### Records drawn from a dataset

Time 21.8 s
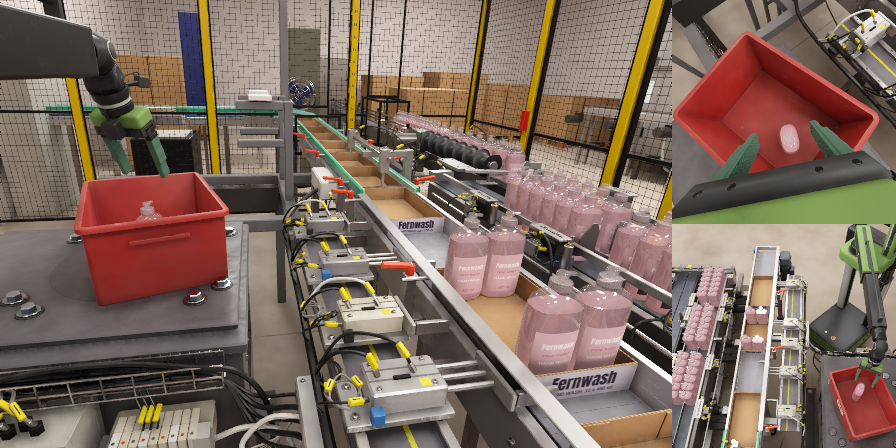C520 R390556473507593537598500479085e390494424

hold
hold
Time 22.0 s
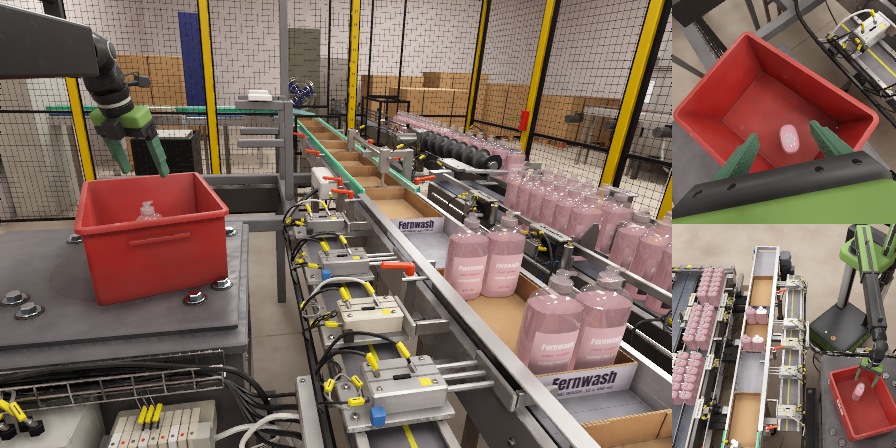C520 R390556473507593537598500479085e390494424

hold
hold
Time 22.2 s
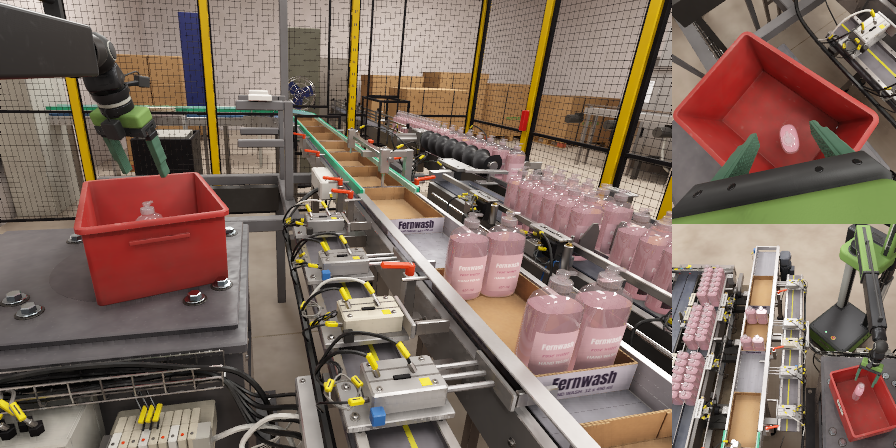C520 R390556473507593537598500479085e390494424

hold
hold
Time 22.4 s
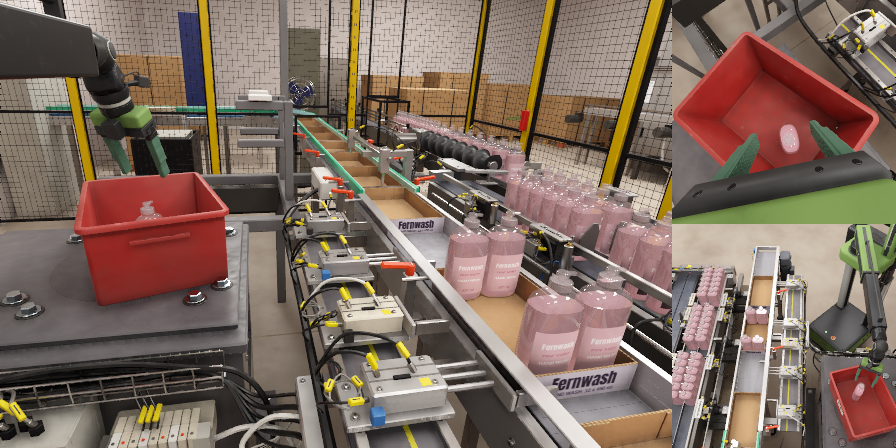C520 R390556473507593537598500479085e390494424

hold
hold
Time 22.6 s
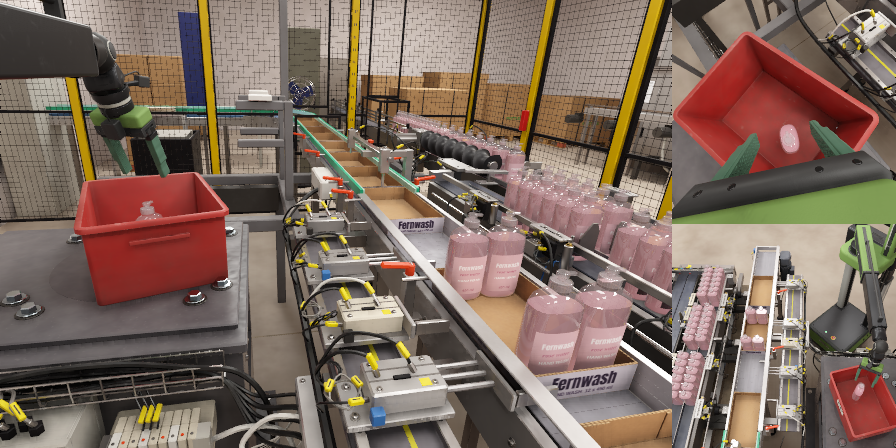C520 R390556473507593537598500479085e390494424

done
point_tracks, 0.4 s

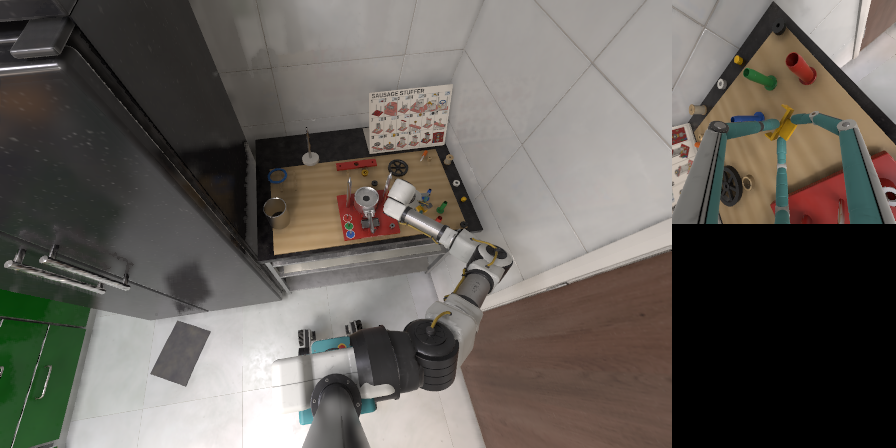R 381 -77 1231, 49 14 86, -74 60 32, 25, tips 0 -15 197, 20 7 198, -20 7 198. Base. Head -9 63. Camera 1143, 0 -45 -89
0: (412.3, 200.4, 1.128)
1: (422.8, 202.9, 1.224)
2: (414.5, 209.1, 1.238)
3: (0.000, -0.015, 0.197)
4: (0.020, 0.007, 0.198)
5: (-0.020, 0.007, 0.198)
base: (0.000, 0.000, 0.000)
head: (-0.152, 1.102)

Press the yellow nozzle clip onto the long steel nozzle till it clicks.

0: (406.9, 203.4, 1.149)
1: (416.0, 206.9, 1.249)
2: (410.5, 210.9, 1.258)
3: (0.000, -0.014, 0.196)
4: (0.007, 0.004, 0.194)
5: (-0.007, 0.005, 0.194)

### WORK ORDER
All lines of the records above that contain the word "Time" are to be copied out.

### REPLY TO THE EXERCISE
Time 21.8 s
Time 22.0 s
Time 22.2 s
Time 22.4 s
Time 22.6 s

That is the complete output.